Erdoğan sieht sich falsch verstanden

Mit einem Verweis auf Hitler-Deutschland hat der türkische Staatschef Recep Tayyip Erdoğan für Unruhe gesorgt. Äußerungen vor Journalisten wurden vielfach so gedeutet, als sehe er das nationalsozialistische System als positives Beispiel für das von ihm angestrebte, effiziente Präsidialsystem. Das Büro Erdoğans bestritt jedoch, dass dieser sich positiv über Hitler-Deutschland geäußert habe.

Es sei "inakzeptabel", dass die Bemerkungen Erdoğans als "positive Referenz" zum Nationalsozialismus "interpretiert" würden, teilte Präsidentenbüro am Freitag mit. Der Präsident habe im Gegenteil den Holocaust und den Antisemitismus ebenso wie Islamfeindlichkeit als Verbrechen gegen die Menschlichkeit verurteilt. Hitler-Deutschland sei "ein schlechtes Beispiel, das katastrophale Folgen" für das politische System gehabt habe, "sei es parlamentarisch oder präsidial".

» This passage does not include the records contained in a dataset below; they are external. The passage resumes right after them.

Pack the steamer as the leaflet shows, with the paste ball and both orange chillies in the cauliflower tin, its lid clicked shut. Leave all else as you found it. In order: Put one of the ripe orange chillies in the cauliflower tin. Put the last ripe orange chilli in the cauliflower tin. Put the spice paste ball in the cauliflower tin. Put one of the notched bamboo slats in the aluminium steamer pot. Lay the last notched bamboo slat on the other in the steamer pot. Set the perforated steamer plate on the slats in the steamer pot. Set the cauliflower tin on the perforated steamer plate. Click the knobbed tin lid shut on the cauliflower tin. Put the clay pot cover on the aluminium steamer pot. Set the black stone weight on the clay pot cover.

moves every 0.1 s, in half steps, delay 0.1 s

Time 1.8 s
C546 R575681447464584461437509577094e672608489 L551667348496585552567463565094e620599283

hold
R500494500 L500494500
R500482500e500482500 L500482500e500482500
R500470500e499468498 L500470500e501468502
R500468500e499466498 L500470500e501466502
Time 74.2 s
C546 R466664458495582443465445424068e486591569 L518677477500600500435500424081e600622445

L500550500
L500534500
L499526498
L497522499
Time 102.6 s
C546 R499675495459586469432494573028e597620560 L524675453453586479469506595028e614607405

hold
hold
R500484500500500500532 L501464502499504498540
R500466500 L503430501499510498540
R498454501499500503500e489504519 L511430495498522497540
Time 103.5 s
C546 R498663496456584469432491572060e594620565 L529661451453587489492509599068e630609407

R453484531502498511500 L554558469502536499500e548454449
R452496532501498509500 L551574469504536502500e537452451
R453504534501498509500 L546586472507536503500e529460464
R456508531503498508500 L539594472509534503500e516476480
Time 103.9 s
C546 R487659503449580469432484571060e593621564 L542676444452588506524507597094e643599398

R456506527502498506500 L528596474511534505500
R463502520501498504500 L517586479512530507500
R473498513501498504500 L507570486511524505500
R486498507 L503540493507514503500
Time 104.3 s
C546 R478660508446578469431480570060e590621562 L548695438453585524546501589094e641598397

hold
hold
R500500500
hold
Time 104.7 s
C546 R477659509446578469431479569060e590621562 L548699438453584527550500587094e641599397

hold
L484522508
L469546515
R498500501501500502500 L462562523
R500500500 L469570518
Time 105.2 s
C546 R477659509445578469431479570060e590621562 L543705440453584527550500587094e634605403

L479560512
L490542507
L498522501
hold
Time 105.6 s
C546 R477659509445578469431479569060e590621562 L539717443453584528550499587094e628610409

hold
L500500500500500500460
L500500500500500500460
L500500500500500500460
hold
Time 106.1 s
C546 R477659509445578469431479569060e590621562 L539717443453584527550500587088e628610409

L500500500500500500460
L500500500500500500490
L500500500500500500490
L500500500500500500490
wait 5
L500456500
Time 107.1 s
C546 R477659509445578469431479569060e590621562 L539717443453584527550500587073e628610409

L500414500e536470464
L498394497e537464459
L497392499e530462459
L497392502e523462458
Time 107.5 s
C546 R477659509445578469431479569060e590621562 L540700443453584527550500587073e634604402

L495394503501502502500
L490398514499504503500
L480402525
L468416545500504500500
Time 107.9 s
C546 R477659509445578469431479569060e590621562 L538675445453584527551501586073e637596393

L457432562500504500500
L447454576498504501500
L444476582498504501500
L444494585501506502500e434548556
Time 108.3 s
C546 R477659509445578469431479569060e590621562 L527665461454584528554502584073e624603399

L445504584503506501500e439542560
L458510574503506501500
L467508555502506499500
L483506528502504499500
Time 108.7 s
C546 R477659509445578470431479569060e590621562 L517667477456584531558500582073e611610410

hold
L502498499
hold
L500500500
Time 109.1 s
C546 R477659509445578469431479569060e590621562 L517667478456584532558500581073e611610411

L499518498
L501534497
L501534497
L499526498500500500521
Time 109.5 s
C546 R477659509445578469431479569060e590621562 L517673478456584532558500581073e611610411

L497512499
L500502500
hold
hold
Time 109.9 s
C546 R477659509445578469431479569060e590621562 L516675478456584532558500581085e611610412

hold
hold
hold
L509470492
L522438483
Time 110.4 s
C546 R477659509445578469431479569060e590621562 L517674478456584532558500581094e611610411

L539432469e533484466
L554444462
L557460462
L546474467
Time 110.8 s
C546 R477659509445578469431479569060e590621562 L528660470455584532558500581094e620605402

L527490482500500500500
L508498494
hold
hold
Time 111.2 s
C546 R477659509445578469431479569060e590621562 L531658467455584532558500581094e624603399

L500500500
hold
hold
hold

Ein Erdoğan-Sprecher sagte der Nachrichtenagentur Reuters zudem, es habe "gute und schlechte Beispiele für Präsidialsysteme" gegeben. "Nazi-Deutschland, wo die angemessenen institutionellen Regelungen fehlten, war offenkundig eines der schändlichsten Beispiele in der Geschichte."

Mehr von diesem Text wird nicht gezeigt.